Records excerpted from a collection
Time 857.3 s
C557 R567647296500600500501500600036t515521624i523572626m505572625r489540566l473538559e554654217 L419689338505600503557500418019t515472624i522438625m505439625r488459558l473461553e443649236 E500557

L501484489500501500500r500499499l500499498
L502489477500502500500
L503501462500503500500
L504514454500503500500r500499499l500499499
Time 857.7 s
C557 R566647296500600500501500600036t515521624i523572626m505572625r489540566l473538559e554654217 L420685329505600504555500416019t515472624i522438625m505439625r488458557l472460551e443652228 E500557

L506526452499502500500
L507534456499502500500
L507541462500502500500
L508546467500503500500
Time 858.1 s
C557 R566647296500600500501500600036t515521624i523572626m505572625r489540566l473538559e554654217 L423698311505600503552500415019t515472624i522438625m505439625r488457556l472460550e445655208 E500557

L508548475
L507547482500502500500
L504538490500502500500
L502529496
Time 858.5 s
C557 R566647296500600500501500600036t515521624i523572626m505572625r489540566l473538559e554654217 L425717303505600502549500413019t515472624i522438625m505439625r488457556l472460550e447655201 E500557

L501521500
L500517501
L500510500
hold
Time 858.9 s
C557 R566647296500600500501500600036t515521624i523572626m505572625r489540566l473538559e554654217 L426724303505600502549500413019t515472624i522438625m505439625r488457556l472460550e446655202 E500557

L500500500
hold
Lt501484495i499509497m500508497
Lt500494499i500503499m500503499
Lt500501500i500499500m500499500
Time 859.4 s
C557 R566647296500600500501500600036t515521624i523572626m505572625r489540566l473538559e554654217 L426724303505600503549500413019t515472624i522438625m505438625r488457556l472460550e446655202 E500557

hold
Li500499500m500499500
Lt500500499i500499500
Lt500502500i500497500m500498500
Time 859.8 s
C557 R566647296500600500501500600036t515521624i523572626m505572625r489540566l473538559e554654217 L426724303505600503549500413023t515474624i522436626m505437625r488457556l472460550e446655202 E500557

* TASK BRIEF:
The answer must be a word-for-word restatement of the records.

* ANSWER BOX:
Time 857.3 s
C557 R567647296500600500501500600036t515521624i523572626m505572625r489540566l473538559e554654217 L419689338505600503557500418019t515472624i522438625m505439625r488459558l473461553e443649236 E500557

L501484489500501500500r500499499l500499498
L502489477500502500500
L503501462500503500500
L504514454500503500500r500499499l500499499
Time 857.7 s
C557 R566647296500600500501500600036t515521624i523572626m505572625r489540566l473538559e554654217 L420685329505600504555500416019t515472624i522438625m505439625r488458557l472460551e443652228 E500557

L506526452499502500500
L507534456499502500500
L507541462500502500500
L508546467500503500500
Time 858.1 s
C557 R566647296500600500501500600036t515521624i523572626m505572625r489540566l473538559e554654217 L423698311505600503552500415019t515472624i522438625m505439625r488457556l472460550e445655208 E500557

L508548475
L507547482500502500500
L504538490500502500500
L502529496
Time 858.5 s
C557 R566647296500600500501500600036t515521624i523572626m505572625r489540566l473538559e554654217 L425717303505600502549500413019t515472624i522438625m505439625r488457556l472460550e447655201 E500557

L501521500
L500517501
L500510500
hold
Time 858.9 s
C557 R566647296500600500501500600036t515521624i523572626m505572625r489540566l473538559e554654217 L426724303505600502549500413019t515472624i522438625m505439625r488457556l472460550e446655202 E500557

L500500500
hold
Lt501484495i499509497m500508497
Lt500494499i500503499m500503499
Lt500501500i500499500m500499500
Time 859.4 s
C557 R566647296500600500501500600036t515521624i523572626m505572625r489540566l473538559e554654217 L426724303505600503549500413019t515472624i522438625m505438625r488457556l472460550e446655202 E500557

hold
Li500499500m500499500
Lt500500499i500499500
Lt500502500i500497500m500498500
Time 859.8 s
C557 R566647296500600500501500600036t515521624i523572626m505572625r489540566l473538559e554654217 L426724303505600503549500413023t515474624i522436626m505437625r488457556l472460550e446655202 E500557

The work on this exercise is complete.